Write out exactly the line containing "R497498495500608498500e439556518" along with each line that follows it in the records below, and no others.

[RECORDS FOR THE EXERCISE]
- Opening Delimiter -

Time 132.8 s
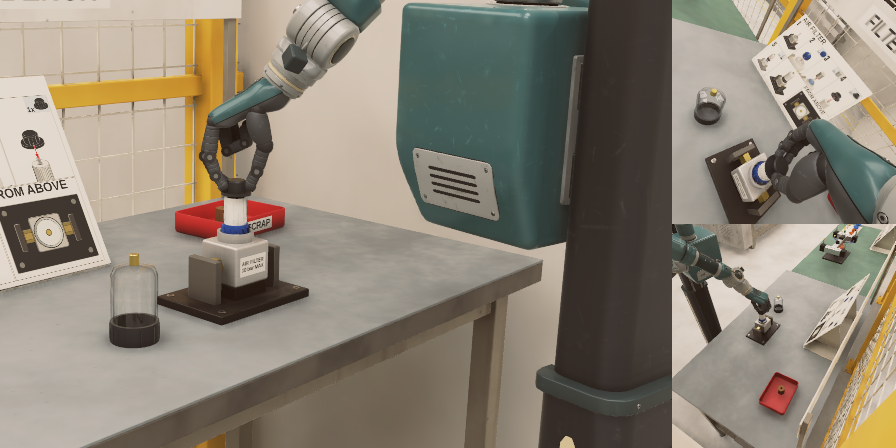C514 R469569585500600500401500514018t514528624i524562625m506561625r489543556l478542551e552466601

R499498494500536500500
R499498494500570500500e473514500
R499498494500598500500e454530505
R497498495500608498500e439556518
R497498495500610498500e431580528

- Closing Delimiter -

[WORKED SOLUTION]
R497498495500608498500e439556518
R497498495500610498500e431580528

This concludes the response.